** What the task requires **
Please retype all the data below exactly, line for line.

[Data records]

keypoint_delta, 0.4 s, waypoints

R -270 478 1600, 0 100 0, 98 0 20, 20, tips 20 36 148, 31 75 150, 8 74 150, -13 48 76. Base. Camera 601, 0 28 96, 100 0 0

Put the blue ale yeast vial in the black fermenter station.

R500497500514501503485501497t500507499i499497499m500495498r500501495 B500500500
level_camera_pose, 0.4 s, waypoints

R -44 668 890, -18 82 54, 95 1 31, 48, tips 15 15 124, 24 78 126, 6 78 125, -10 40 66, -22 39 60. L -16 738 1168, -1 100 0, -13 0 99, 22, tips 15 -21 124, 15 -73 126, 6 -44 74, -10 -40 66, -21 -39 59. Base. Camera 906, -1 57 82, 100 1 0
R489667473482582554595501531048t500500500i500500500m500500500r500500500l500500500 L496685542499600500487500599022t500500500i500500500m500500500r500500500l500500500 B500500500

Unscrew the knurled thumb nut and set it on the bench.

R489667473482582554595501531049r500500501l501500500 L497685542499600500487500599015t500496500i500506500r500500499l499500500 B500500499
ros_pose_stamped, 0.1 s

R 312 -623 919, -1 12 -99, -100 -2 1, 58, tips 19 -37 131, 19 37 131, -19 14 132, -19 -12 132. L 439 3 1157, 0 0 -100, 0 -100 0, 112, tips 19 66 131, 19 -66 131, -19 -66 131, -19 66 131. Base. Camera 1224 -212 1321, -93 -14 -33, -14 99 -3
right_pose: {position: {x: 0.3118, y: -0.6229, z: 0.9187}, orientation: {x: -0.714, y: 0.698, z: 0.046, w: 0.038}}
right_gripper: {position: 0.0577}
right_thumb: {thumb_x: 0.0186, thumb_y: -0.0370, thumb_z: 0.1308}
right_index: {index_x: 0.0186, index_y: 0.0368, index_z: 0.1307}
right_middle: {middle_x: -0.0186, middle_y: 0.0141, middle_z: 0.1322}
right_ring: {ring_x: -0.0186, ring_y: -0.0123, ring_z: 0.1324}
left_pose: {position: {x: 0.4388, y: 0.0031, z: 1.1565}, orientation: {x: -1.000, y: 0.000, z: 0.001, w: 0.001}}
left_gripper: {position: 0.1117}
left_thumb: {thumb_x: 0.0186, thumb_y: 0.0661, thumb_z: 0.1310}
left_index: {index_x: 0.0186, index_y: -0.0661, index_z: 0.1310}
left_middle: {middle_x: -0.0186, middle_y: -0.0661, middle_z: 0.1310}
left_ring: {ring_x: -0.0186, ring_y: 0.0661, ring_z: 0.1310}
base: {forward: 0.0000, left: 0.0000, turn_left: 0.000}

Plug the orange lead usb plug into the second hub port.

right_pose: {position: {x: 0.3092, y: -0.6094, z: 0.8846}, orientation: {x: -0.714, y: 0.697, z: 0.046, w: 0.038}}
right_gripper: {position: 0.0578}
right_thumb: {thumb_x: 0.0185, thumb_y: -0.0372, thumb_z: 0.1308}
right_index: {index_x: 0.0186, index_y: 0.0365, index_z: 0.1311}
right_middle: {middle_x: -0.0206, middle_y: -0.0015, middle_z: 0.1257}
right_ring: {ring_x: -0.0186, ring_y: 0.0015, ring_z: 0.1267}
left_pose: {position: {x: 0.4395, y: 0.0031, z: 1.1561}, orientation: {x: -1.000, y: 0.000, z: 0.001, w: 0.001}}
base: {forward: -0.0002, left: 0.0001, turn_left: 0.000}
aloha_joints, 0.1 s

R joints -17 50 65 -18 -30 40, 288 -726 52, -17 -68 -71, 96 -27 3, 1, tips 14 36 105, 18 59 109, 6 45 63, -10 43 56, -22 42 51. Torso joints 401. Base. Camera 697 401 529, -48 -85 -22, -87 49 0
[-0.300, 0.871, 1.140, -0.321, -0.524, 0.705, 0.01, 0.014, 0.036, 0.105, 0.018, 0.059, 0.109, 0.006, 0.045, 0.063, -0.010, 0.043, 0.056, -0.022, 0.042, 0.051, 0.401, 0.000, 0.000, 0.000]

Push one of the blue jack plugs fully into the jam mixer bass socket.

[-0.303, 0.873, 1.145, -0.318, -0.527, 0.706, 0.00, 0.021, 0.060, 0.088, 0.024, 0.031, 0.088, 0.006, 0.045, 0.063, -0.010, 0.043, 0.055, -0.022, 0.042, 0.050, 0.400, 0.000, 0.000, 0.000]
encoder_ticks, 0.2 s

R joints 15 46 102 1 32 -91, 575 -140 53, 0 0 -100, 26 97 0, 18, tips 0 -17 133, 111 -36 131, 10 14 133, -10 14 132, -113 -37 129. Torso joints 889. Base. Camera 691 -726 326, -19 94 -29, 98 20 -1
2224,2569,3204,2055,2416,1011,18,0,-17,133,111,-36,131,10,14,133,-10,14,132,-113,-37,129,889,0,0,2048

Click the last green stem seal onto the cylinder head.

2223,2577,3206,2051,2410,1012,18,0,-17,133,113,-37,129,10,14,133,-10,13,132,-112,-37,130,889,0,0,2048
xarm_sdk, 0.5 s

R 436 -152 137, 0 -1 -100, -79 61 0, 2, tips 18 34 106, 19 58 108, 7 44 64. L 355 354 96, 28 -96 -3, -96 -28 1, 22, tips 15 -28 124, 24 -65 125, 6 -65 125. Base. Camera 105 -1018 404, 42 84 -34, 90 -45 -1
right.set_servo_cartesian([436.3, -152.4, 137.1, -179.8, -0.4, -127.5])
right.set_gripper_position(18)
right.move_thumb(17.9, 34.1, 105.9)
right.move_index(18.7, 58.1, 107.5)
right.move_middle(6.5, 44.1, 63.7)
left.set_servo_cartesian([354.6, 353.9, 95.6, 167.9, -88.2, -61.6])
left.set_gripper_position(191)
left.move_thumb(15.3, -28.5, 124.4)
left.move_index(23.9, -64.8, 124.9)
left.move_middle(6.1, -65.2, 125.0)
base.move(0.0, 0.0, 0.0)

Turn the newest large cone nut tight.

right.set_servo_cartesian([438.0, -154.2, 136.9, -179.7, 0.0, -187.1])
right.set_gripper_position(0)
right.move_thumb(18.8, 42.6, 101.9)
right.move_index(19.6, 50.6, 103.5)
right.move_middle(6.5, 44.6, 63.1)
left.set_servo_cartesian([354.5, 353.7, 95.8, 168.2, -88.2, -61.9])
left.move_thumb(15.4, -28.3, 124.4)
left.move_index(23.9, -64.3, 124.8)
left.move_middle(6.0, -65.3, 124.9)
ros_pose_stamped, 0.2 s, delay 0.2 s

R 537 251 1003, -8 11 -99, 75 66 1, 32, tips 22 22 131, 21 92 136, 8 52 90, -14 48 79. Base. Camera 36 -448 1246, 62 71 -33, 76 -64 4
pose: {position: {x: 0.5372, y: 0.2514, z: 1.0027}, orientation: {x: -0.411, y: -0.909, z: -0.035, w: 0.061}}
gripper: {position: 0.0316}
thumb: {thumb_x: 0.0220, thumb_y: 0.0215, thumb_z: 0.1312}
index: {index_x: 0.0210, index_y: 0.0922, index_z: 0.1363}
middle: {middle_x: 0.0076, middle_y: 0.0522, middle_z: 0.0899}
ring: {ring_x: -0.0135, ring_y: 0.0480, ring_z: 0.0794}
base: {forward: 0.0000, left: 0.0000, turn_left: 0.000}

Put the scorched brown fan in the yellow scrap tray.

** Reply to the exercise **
keypoint_delta, 0.4 s, waypoints

R -270 478 1600, 0 100 0, 98 0 20, 20, tips 20 36 148, 31 75 150, 8 74 150, -13 48 76. Base. Camera 601, 0 28 96, 100 0 0

Put the blue ale yeast vial in the black fermenter station.

R500497500514501503485501497t500507499i499497499m500495498r500501495 B500500500
level_camera_pose, 0.4 s, waypoints

R -44 668 890, -18 82 54, 95 1 31, 48, tips 15 15 124, 24 78 126, 6 78 125, -10 40 66, -22 39 60. L -16 738 1168, -1 100 0, -13 0 99, 22, tips 15 -21 124, 15 -73 126, 6 -44 74, -10 -40 66, -21 -39 59. Base. Camera 906, -1 57 82, 100 1 0
R489667473482582554595501531048t500500500i500500500m500500500r500500500l500500500 L496685542499600500487500599022t500500500i500500500m500500500r500500500l500500500 B500500500

Unscrew the knurled thumb nut and set it on the bench.

R489667473482582554595501531049r500500501l501500500 L497685542499600500487500599015t500496500i500506500r500500499l499500500 B500500499
ros_pose_stamped, 0.1 s

R 312 -623 919, -1 12 -99, -100 -2 1, 58, tips 19 -37 131, 19 37 131, -19 14 132, -19 -12 132. L 439 3 1157, 0 0 -100, 0 -100 0, 112, tips 19 66 131, 19 -66 131, -19 -66 131, -19 66 131. Base. Camera 1224 -212 1321, -93 -14 -33, -14 99 -3
right_pose: {position: {x: 0.3118, y: -0.6229, z: 0.9187}, orientation: {x: -0.714, y: 0.698, z: 0.046, w: 0.038}}
right_gripper: {position: 0.0577}
right_thumb: {thumb_x: 0.0186, thumb_y: -0.0370, thumb_z: 0.1308}
right_index: {index_x: 0.0186, index_y: 0.0368, index_z: 0.1307}
right_middle: {middle_x: -0.0186, middle_y: 0.0141, middle_z: 0.1322}
right_ring: {ring_x: -0.0186, ring_y: -0.0123, ring_z: 0.1324}
left_pose: {position: {x: 0.4388, y: 0.0031, z: 1.1565}, orientation: {x: -1.000, y: 0.000, z: 0.001, w: 0.001}}
left_gripper: {position: 0.1117}
left_thumb: {thumb_x: 0.0186, thumb_y: 0.0661, thumb_z: 0.1310}
left_index: {index_x: 0.0186, index_y: -0.0661, index_z: 0.1310}
left_middle: {middle_x: -0.0186, middle_y: -0.0661, middle_z: 0.1310}
left_ring: {ring_x: -0.0186, ring_y: 0.0661, ring_z: 0.1310}
base: {forward: 0.0000, left: 0.0000, turn_left: 0.000}

Plug the orange lead usb plug into the second hub port.

right_pose: {position: {x: 0.3092, y: -0.6094, z: 0.8846}, orientation: {x: -0.714, y: 0.697, z: 0.046, w: 0.038}}
right_gripper: {position: 0.0578}
right_thumb: {thumb_x: 0.0185, thumb_y: -0.0372, thumb_z: 0.1308}
right_index: {index_x: 0.0186, index_y: 0.0365, index_z: 0.1311}
right_middle: {middle_x: -0.0206, middle_y: -0.0015, middle_z: 0.1257}
right_ring: {ring_x: -0.0186, ring_y: 0.0015, ring_z: 0.1267}
left_pose: {position: {x: 0.4395, y: 0.0031, z: 1.1561}, orientation: {x: -1.000, y: 0.000, z: 0.001, w: 0.001}}
base: {forward: -0.0002, left: 0.0001, turn_left: 0.000}
aloha_joints, 0.1 s

R joints -17 50 65 -18 -30 40, 288 -726 52, -17 -68 -71, 96 -27 3, 1, tips 14 36 105, 18 59 109, 6 45 63, -10 43 56, -22 42 51. Torso joints 401. Base. Camera 697 401 529, -48 -85 -22, -87 49 0
[-0.300, 0.871, 1.140, -0.321, -0.524, 0.705, 0.01, 0.014, 0.036, 0.105, 0.018, 0.059, 0.109, 0.006, 0.045, 0.063, -0.010, 0.043, 0.056, -0.022, 0.042, 0.051, 0.401, 0.000, 0.000, 0.000]

Push one of the blue jack plugs fully into the jam mixer bass socket.

[-0.303, 0.873, 1.145, -0.318, -0.527, 0.706, 0.00, 0.021, 0.060, 0.088, 0.024, 0.031, 0.088, 0.006, 0.045, 0.063, -0.010, 0.043, 0.055, -0.022, 0.042, 0.050, 0.400, 0.000, 0.000, 0.000]
encoder_ticks, 0.2 s

R joints 15 46 102 1 32 -91, 575 -140 53, 0 0 -100, 26 97 0, 18, tips 0 -17 133, 111 -36 131, 10 14 133, -10 14 132, -113 -37 129. Torso joints 889. Base. Camera 691 -726 326, -19 94 -29, 98 20 -1
2224,2569,3204,2055,2416,1011,18,0,-17,133,111,-36,131,10,14,133,-10,14,132,-113,-37,129,889,0,0,2048

Click the last green stem seal onto the cylinder head.

2223,2577,3206,2051,2410,1012,18,0,-17,133,113,-37,129,10,14,133,-10,13,132,-112,-37,130,889,0,0,2048
xarm_sdk, 0.5 s

R 436 -152 137, 0 -1 -100, -79 61 0, 2, tips 18 34 106, 19 58 108, 7 44 64. L 355 354 96, 28 -96 -3, -96 -28 1, 22, tips 15 -28 124, 24 -65 125, 6 -65 125. Base. Camera 105 -1018 404, 42 84 -34, 90 -45 -1
right.set_servo_cartesian([436.3, -152.4, 137.1, -179.8, -0.4, -127.5])
right.set_gripper_position(18)
right.move_thumb(17.9, 34.1, 105.9)
right.move_index(18.7, 58.1, 107.5)
right.move_middle(6.5, 44.1, 63.7)
left.set_servo_cartesian([354.6, 353.9, 95.6, 167.9, -88.2, -61.6])
left.set_gripper_position(191)
left.move_thumb(15.3, -28.5, 124.4)
left.move_index(23.9, -64.8, 124.9)
left.move_middle(6.1, -65.2, 125.0)
base.move(0.0, 0.0, 0.0)

Turn the newest large cone nut tight.

right.set_servo_cartesian([438.0, -154.2, 136.9, -179.7, 0.0, -187.1])
right.set_gripper_position(0)
right.move_thumb(18.8, 42.6, 101.9)
right.move_index(19.6, 50.6, 103.5)
right.move_middle(6.5, 44.6, 63.1)
left.set_servo_cartesian([354.5, 353.7, 95.8, 168.2, -88.2, -61.9])
left.move_thumb(15.4, -28.3, 124.4)
left.move_index(23.9, -64.3, 124.8)
left.move_middle(6.0, -65.3, 124.9)
ros_pose_stamped, 0.2 s, delay 0.2 s

R 537 251 1003, -8 11 -99, 75 66 1, 32, tips 22 22 131, 21 92 136, 8 52 90, -14 48 79. Base. Camera 36 -448 1246, 62 71 -33, 76 -64 4
pose: {position: {x: 0.5372, y: 0.2514, z: 1.0027}, orientation: {x: -0.411, y: -0.909, z: -0.035, w: 0.061}}
gripper: {position: 0.0316}
thumb: {thumb_x: 0.0220, thumb_y: 0.0215, thumb_z: 0.1312}
index: {index_x: 0.0210, index_y: 0.0922, index_z: 0.1363}
middle: {middle_x: 0.0076, middle_y: 0.0522, middle_z: 0.0899}
ring: {ring_x: -0.0135, ring_y: 0.0480, ring_z: 0.0794}
base: {forward: 0.0000, left: 0.0000, turn_left: 0.000}

Put the scorched brown fan in the yellow scrap tray.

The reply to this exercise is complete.